Doppelt ungemütlich wird es für Radfahrer oberhalb des Tellirains. Sie werden kurz vor Ende des Aufstiegs von den Ampeln aufgehalten. Dieser Umstand sei nicht zu vermeiden, sagt Gutjahr. Aber: «Die Velofahrer können sich zwar vor den Autos aufstellen, doch weil Autos und Velos gleichzeitig grün haben, werden die Velofahrer von den drängenden Autos unter Druck gesetzt.»
Rolf Gutjahr schätzt die Verkehrslage für Velofahrer in Aarau als «mittelmässig» ein. So hätte die Stadt auch bei diversen Rankings abgeschlossen. «Oft sind es Details wie oben am Tellirain, die den Velofahrer dazu bewegen, das nächste Mal das Fahrrad zu Hause zu lassen.» Es gebe in Aarau durchaus velofreundliche Stellen, aber nur teilweise. «Auf vielen Strassen hat es Velostreifen, aber diese sind oft nur lückenhaft oder einseitig.» Deshalb wird sich «Pro Velo Region Aarau» bald an die Stadt wenden: «Wir werden der Stadt Aarau nächstens ein Dokument mit 50 bis 100 Stolpersteinen in Aarau übergeben», so Gutjahr.

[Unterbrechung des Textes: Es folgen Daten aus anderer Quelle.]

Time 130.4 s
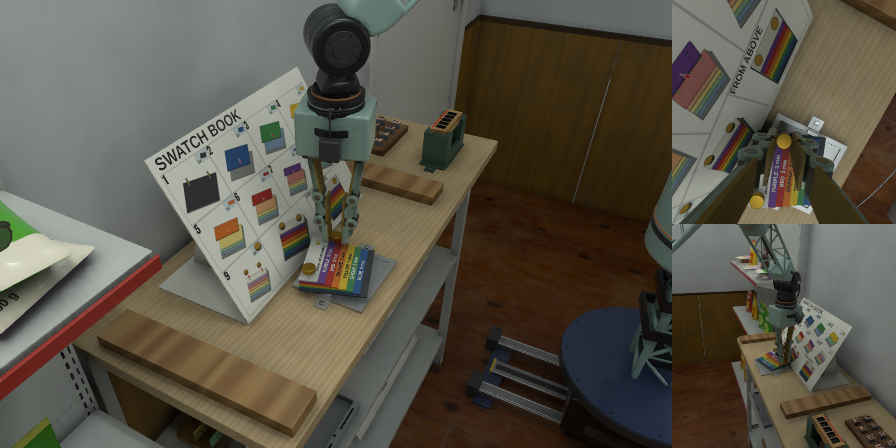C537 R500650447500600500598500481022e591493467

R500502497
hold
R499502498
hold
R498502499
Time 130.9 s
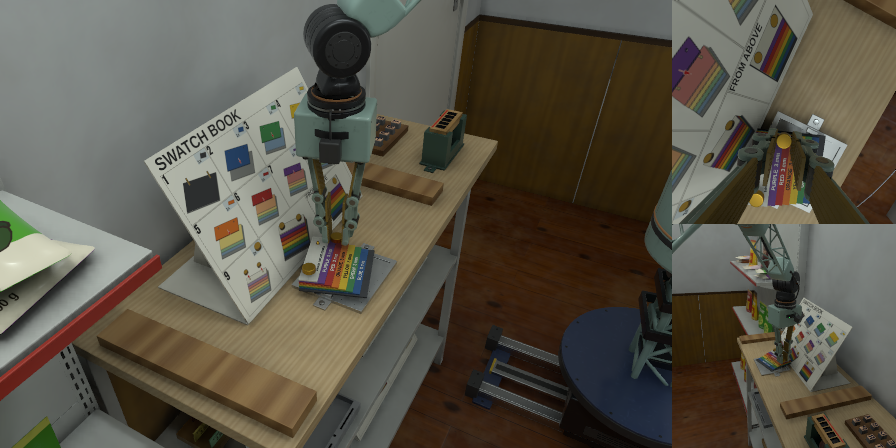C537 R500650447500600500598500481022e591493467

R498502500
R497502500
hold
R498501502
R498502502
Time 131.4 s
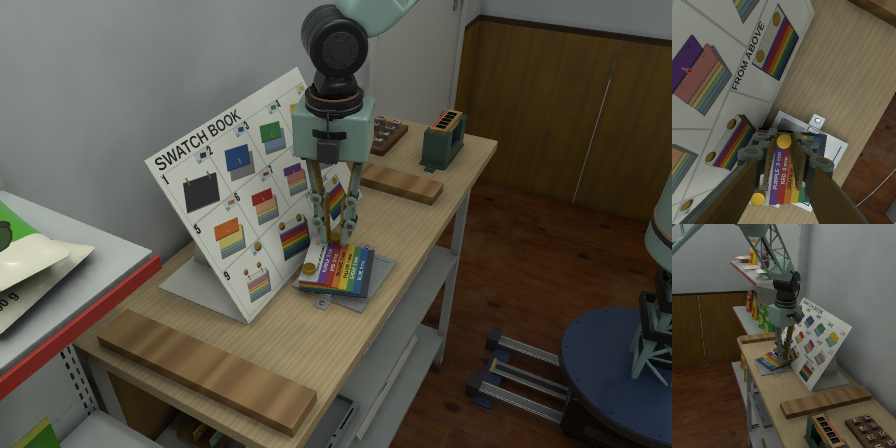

«An der Aare fehlt die Regelung»
An der Aare kommen den Velofahrern die Fussgänger in die Quere. Am Aareuferweg westlich der Kettenbrücke ist nur die Hälfte des Weges asphaltiert. «Es fehlt die Regelung, wer auf dem Asphalt laufen beziehungsweise fahren darf», sagt Rolf Gutjahr. Die Fussgänger brauchen häufig die ganze Breite des Weges, worauf die Radfahrer abbremsen müssen. Das Problem könnte einfach gelöst werden: «Die Fussgänger laufen auf dem gekiesten Weg und halten somit den Velofahrern und Skatern den Weg frei, die dann bequem auf dem Asphalt fahren können.»
Geht man nach der Kettenbrücke weiter der Aare entlang, verbessert sich die Situation nicht. Dort ist zwar der ganze Weg asphaltiert, jedoch weniger breit. Besonders brenzlig wird es auf der unübersichtlichen Kreuzung Zurlindensteg/Philosophenweg. «Es ist schade, dass das Projekt Aareraum Ost gescheitert ist. Solche Problemstellen wären verbessert worden», so Rolf Gutjahr.
Auch auf dem Zurlindensteg brauchen Velofahrer viel Geduld und Spaziergänger ein gutes Reaktionsvermögen. Steht eine Mutter mit einem Kinderwagen auf der Brücke, kommen Velofahrer nicht mehr durch. Kinder, die aufgeregt zwischen den zwei Geländern wechseln, um Enten zu füttern, geraten in Gefahr.